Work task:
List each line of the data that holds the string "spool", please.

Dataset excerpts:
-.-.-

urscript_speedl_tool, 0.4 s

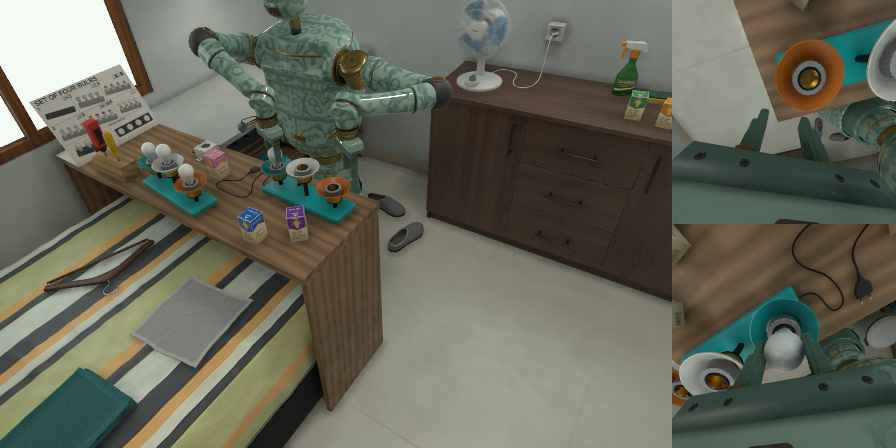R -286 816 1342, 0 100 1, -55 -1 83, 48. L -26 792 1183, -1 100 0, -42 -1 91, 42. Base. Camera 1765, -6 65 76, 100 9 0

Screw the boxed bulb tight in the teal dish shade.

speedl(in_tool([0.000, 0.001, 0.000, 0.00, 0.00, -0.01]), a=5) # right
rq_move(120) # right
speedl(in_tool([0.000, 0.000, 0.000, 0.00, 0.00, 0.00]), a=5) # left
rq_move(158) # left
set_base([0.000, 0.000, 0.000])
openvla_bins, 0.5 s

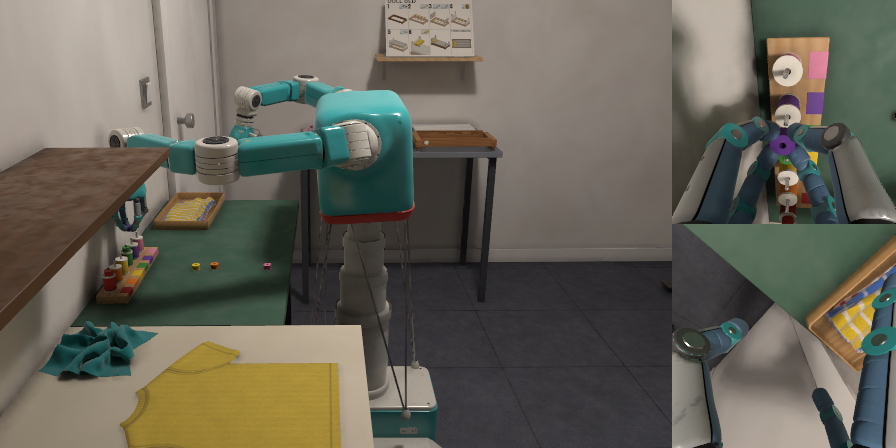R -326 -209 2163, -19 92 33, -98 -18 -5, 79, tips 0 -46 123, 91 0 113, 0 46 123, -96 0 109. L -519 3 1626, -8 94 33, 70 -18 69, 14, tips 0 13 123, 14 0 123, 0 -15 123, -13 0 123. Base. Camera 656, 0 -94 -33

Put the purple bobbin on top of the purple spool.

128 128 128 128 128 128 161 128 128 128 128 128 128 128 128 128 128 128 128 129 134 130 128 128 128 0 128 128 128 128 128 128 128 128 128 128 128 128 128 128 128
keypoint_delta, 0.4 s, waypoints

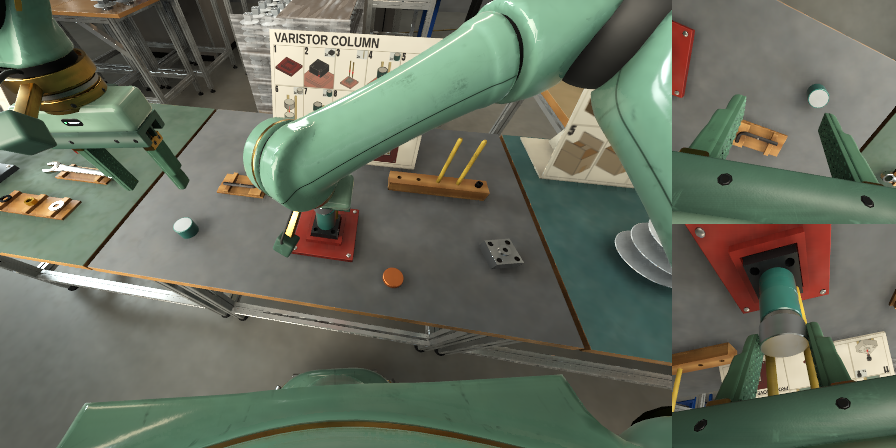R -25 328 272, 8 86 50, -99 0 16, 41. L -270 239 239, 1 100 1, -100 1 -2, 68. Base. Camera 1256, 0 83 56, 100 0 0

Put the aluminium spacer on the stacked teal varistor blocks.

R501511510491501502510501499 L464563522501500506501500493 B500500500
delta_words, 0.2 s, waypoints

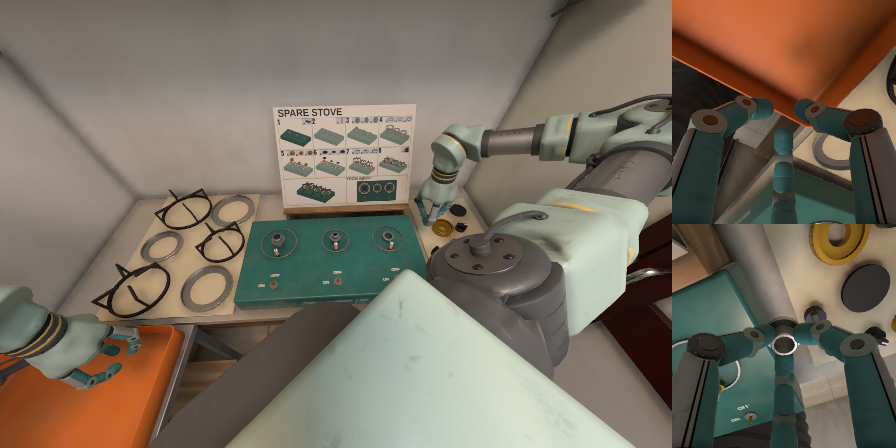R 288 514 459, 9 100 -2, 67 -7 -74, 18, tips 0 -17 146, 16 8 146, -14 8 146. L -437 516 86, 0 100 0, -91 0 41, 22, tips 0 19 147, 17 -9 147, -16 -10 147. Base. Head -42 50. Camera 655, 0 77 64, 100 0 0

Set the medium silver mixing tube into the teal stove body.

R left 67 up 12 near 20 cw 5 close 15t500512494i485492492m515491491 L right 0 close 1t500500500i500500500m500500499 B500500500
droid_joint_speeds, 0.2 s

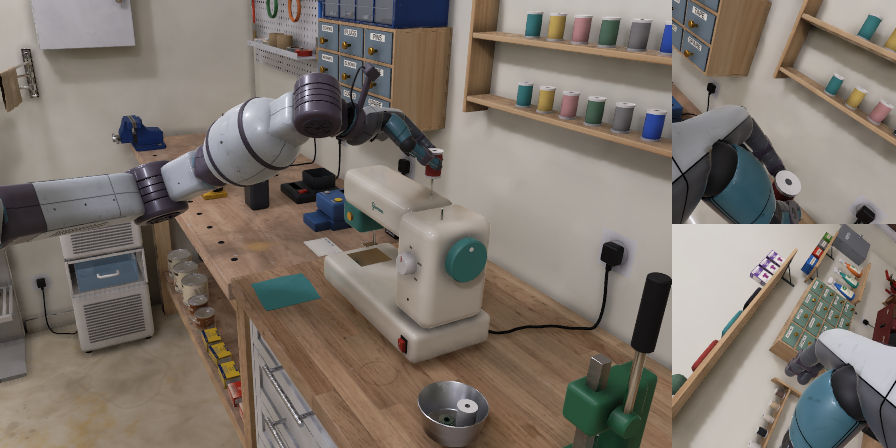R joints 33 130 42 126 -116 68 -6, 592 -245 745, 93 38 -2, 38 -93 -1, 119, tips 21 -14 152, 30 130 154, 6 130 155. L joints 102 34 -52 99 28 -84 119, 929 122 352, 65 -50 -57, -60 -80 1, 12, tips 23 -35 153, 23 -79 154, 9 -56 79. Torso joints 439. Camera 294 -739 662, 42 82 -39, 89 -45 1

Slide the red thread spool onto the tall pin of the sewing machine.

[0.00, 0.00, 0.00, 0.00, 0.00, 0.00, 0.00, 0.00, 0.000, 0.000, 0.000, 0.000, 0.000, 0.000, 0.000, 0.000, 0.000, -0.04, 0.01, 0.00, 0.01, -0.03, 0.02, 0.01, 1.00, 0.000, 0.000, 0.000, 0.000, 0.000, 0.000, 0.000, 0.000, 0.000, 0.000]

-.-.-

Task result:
Put the purple bobbin on top of the purple spool.
Slide the red thread spool onto the tall pin of the sewing machine.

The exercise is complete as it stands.